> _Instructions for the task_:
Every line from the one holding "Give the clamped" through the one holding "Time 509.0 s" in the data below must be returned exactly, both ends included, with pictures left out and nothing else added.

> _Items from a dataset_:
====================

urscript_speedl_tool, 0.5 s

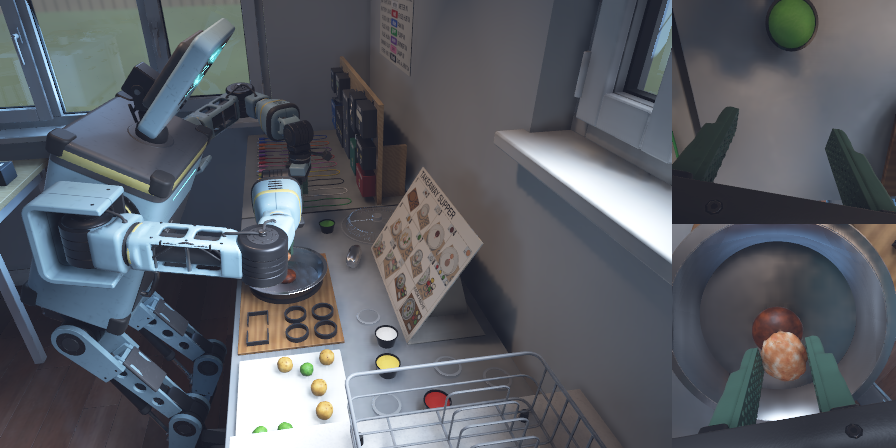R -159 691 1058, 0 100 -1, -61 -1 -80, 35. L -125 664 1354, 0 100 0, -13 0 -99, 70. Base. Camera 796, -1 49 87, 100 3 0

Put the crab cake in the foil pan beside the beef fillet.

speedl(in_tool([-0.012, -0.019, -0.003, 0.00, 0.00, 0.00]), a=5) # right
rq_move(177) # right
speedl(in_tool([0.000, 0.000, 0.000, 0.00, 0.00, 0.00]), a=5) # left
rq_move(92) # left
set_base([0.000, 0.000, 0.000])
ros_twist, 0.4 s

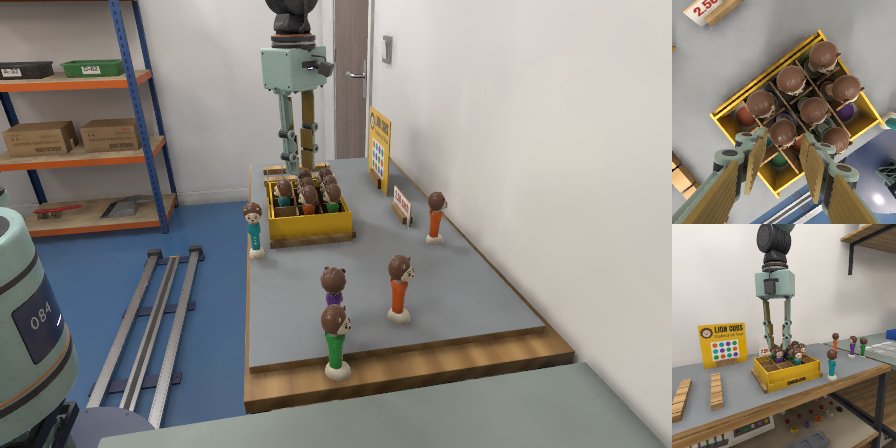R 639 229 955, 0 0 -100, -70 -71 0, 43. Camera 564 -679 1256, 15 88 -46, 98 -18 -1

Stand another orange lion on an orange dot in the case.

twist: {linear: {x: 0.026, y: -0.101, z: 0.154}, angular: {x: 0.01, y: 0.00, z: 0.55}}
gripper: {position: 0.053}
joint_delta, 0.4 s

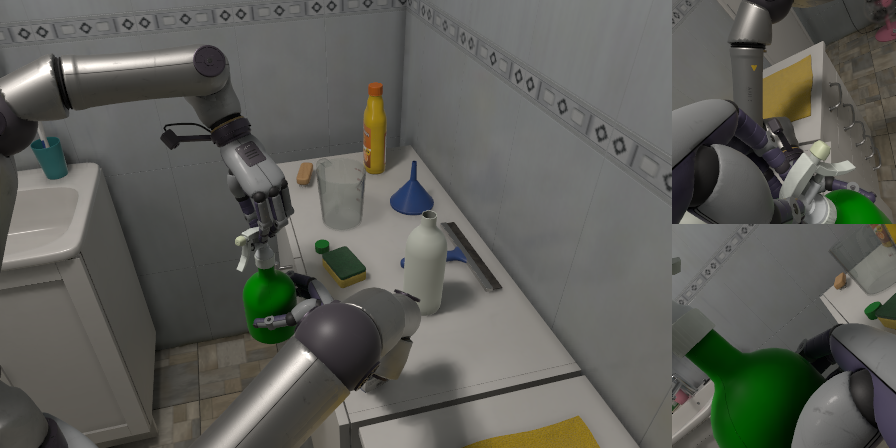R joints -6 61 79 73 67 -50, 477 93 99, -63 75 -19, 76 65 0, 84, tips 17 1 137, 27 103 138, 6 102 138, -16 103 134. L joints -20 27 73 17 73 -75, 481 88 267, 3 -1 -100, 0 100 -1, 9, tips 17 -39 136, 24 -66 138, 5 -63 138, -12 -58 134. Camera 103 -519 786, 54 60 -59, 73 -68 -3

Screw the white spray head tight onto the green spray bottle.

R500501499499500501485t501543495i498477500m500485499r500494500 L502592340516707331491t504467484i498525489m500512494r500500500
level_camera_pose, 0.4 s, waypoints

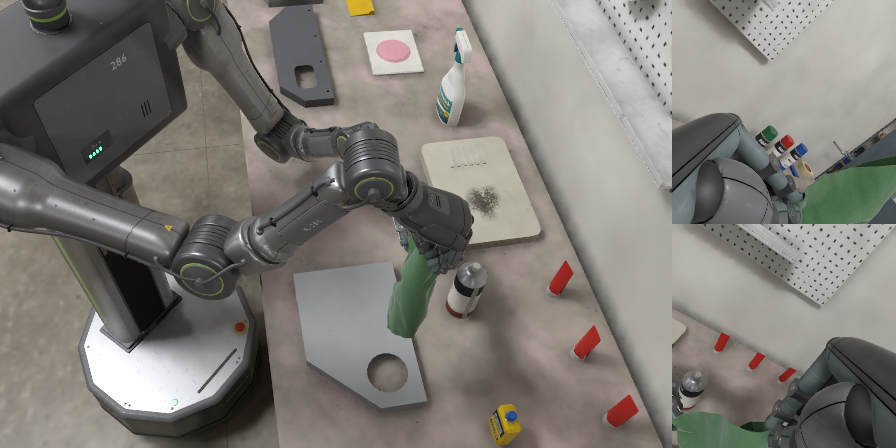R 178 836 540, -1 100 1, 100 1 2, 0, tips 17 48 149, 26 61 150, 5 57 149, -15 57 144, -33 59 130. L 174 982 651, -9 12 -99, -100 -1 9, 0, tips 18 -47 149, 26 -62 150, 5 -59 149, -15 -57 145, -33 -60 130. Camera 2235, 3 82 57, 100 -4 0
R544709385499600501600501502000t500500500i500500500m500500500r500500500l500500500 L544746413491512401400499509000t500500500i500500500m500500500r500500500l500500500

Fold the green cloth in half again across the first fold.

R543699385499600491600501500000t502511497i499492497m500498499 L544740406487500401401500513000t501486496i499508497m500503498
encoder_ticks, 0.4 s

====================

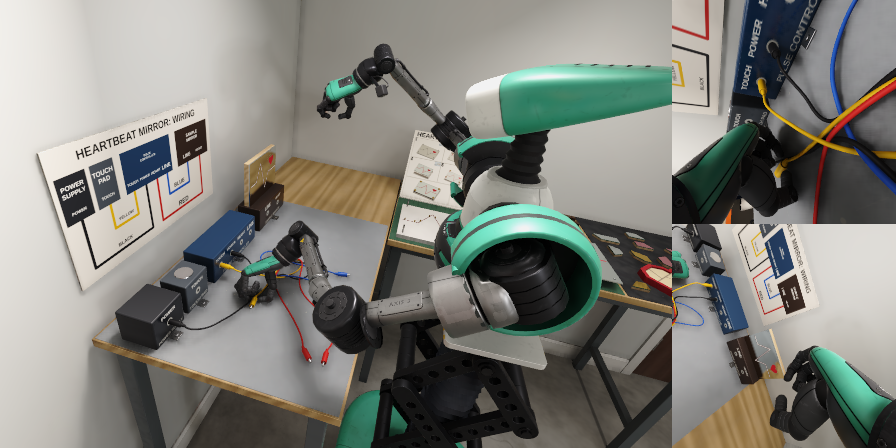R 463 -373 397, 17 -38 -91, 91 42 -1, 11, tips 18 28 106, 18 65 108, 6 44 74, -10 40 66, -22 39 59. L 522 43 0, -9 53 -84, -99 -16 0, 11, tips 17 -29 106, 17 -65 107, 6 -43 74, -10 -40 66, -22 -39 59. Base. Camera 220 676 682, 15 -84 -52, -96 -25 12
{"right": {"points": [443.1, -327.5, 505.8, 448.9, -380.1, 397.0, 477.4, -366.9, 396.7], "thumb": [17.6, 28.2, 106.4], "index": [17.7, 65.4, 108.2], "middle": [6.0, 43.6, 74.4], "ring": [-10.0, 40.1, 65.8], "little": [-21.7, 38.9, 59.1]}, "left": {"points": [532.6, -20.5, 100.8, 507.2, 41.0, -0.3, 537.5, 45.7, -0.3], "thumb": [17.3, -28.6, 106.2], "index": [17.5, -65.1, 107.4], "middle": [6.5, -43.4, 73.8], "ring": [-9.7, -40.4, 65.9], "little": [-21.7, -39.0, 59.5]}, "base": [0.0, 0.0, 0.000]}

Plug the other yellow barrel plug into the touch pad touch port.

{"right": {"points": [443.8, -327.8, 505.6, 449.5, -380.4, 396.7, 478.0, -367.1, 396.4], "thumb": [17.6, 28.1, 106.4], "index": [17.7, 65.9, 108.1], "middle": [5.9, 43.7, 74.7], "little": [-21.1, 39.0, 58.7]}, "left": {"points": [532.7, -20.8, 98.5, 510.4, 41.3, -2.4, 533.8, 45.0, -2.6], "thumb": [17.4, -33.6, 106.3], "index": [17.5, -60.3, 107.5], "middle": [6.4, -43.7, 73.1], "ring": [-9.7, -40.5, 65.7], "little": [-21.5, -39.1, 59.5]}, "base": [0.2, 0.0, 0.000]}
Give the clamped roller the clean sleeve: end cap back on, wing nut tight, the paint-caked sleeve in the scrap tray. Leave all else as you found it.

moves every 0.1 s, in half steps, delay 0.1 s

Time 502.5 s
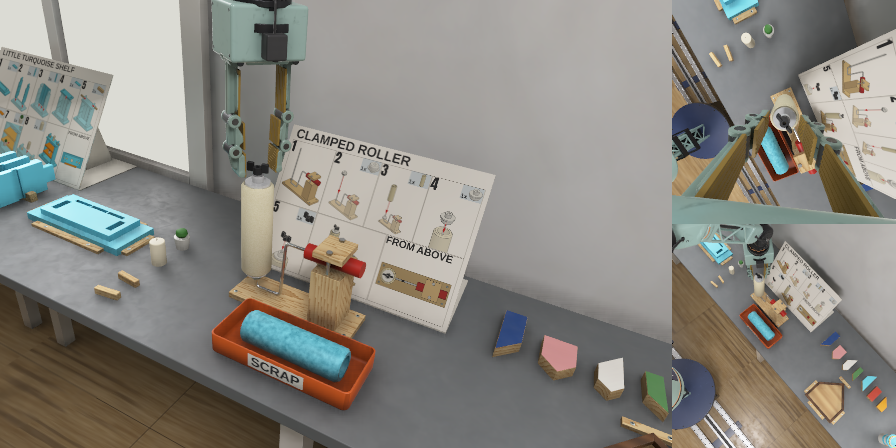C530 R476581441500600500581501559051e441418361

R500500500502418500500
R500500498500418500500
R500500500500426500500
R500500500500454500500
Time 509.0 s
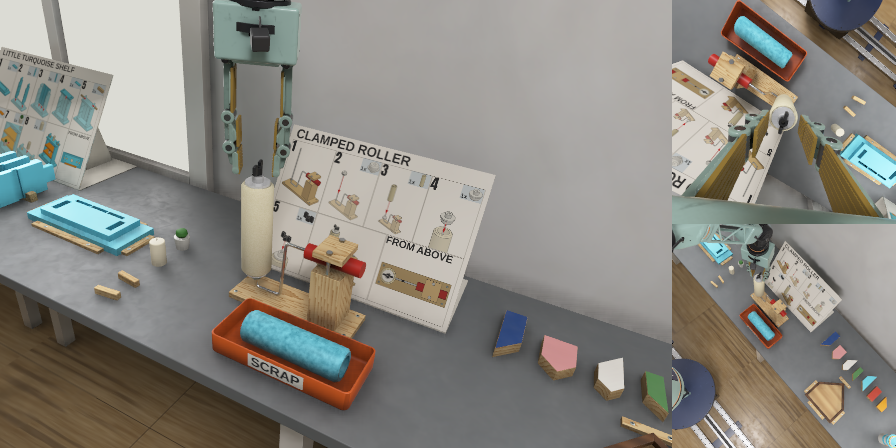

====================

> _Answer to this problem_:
Give the clamped roller the clean sleeve: end cap back on, wing nut tight, the paint-caked sleeve in the scrap tray. Leave all else as you found it.

moves every 0.1 s, in half steps, delay 0.1 s

Time 502.5 s
C530 R476581441500600500581501559051e441418361

R500500500502418500500
R500500498500418500500
R500500500500426500500
R500500500500454500500
Time 509.0 s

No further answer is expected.